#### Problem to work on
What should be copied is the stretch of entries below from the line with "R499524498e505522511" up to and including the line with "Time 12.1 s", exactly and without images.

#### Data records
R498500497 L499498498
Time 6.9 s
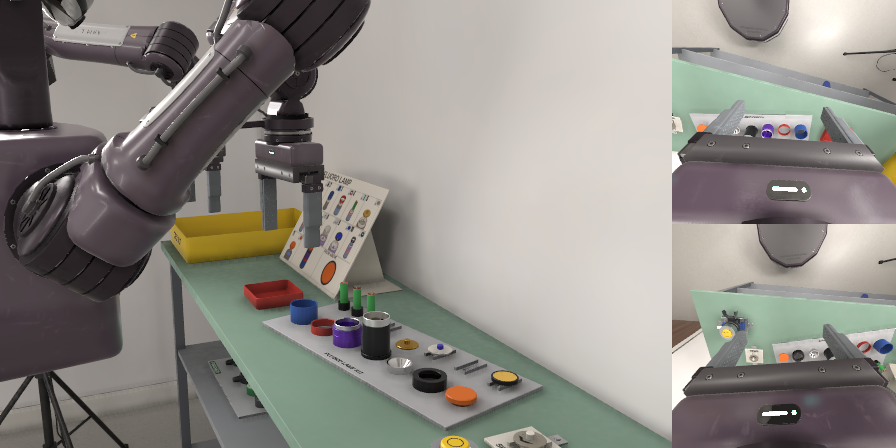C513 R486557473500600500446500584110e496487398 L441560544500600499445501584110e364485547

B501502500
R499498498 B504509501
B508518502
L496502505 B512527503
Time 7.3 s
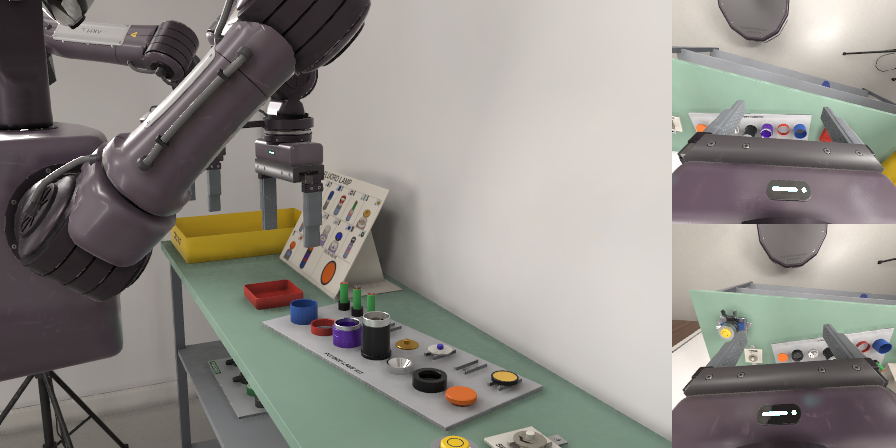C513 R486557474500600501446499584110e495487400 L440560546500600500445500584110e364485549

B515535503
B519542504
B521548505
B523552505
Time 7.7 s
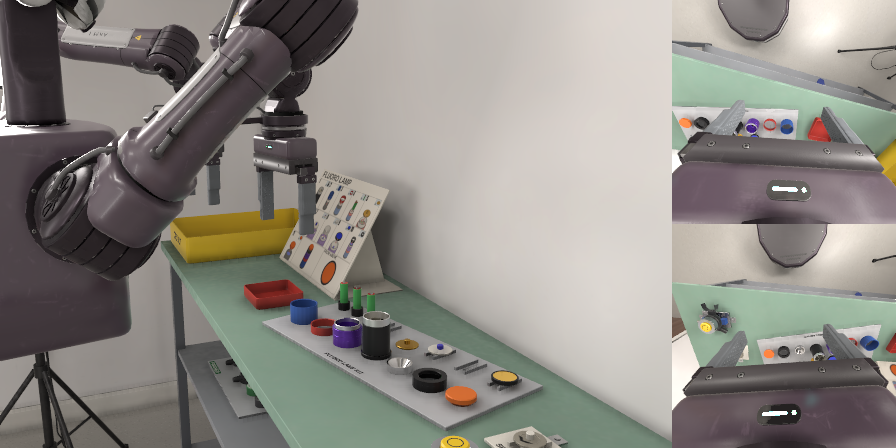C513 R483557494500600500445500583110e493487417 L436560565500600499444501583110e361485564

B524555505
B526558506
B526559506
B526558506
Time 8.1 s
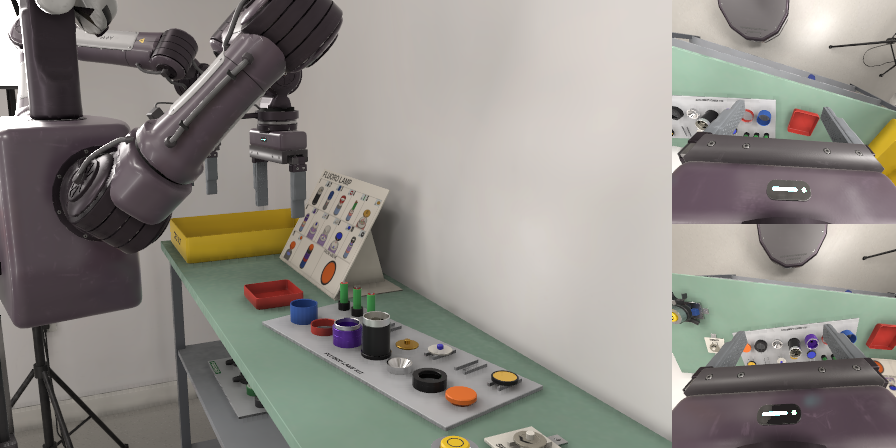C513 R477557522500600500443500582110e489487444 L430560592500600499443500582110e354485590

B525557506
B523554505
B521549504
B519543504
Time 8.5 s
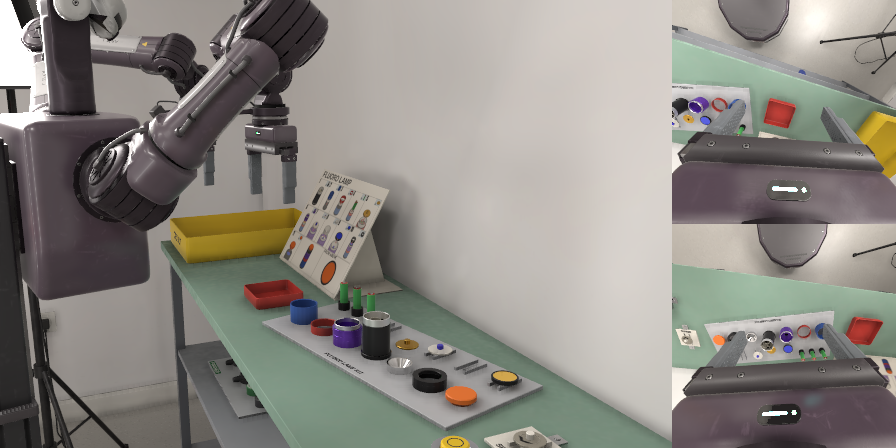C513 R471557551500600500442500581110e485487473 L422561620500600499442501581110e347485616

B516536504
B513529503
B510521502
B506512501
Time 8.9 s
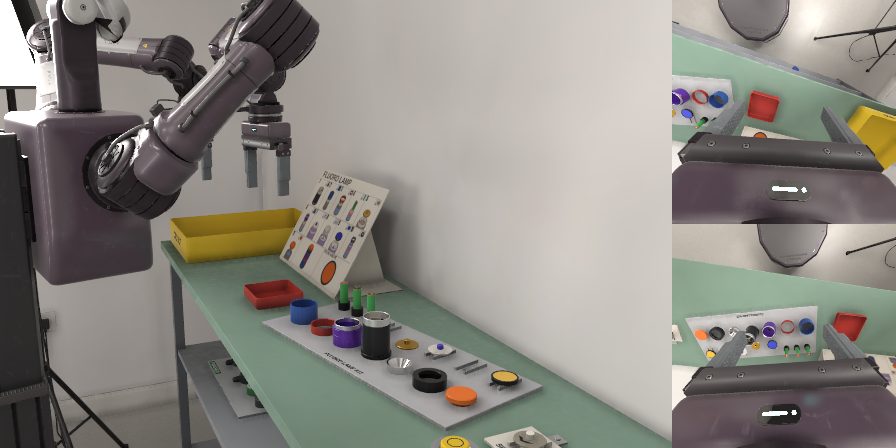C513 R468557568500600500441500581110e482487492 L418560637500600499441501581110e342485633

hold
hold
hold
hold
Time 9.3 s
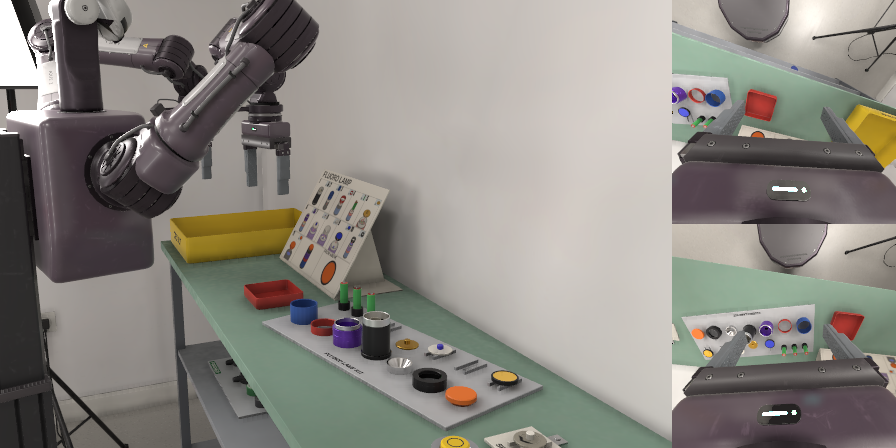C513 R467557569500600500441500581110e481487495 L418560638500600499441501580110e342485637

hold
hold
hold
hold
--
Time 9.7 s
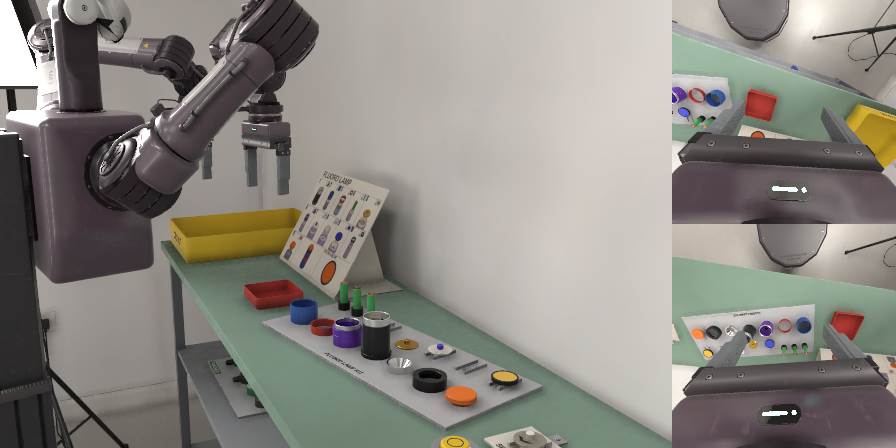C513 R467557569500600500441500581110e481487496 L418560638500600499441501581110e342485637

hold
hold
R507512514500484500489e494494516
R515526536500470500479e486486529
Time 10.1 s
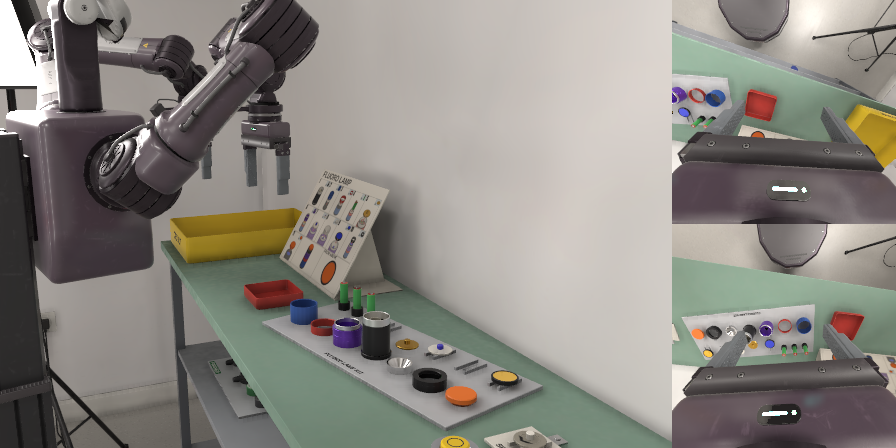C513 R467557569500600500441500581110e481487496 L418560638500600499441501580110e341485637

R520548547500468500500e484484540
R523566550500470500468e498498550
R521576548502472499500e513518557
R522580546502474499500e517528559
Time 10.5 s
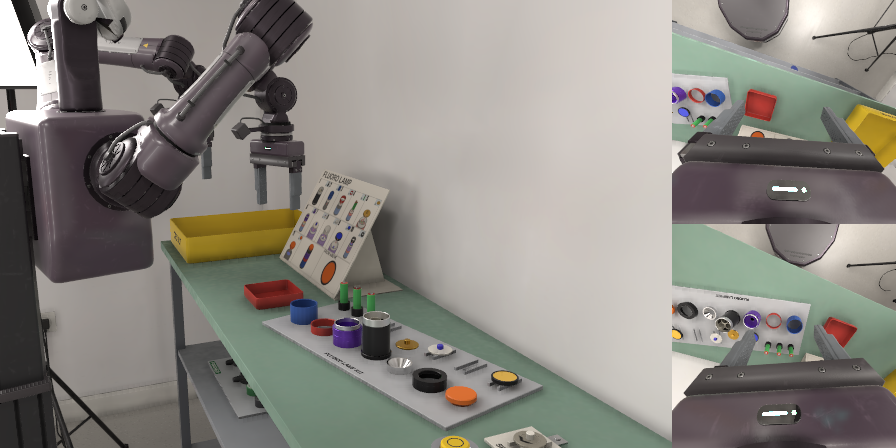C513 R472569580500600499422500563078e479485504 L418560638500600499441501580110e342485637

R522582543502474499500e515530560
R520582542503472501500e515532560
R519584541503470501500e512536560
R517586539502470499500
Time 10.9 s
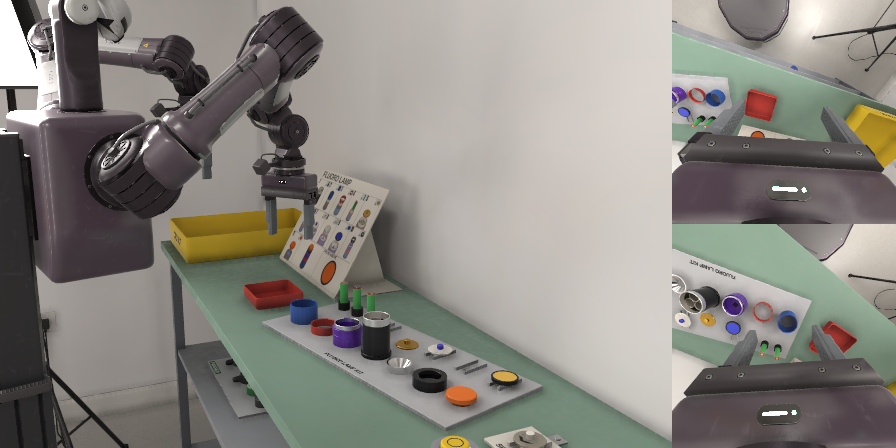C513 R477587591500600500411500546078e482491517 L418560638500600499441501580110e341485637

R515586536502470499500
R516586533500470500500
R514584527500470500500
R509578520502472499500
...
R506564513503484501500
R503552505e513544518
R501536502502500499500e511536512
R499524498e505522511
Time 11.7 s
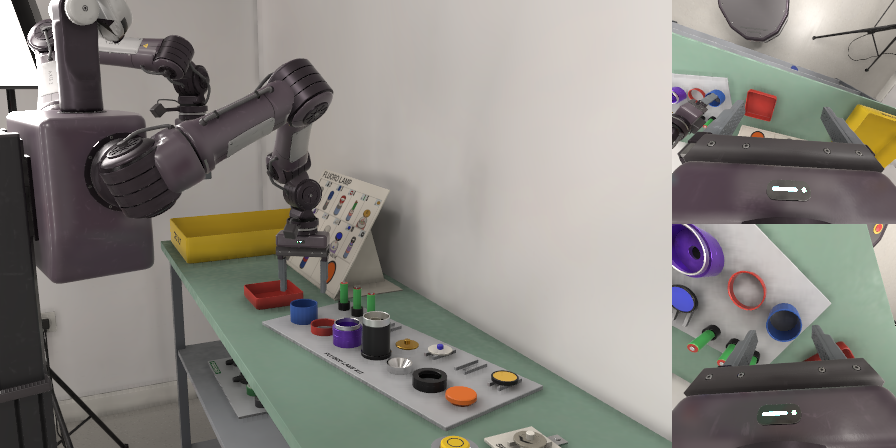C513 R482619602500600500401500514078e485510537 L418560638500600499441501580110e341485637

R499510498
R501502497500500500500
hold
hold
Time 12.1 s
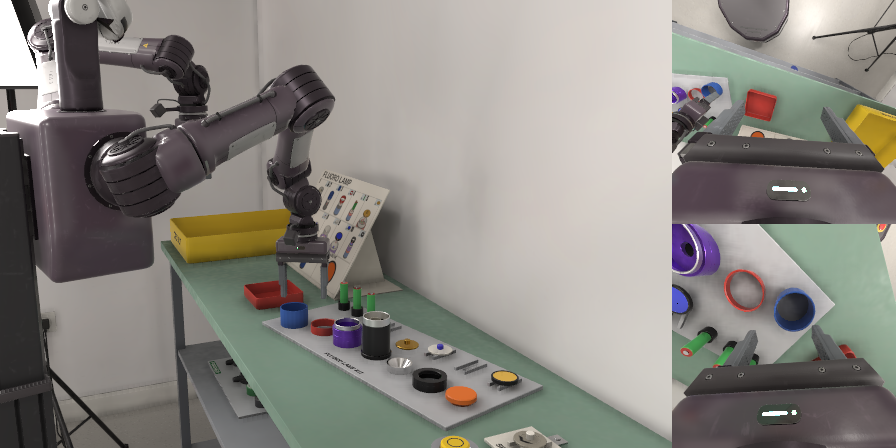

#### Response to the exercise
R499524498e505522511
Time 11.7 s
C513 R482619602500600500401500514078e485510537 L418560638500600499441501580110e341485637

R499510498
R501502497500500500500
hold
hold
Time 12.1 s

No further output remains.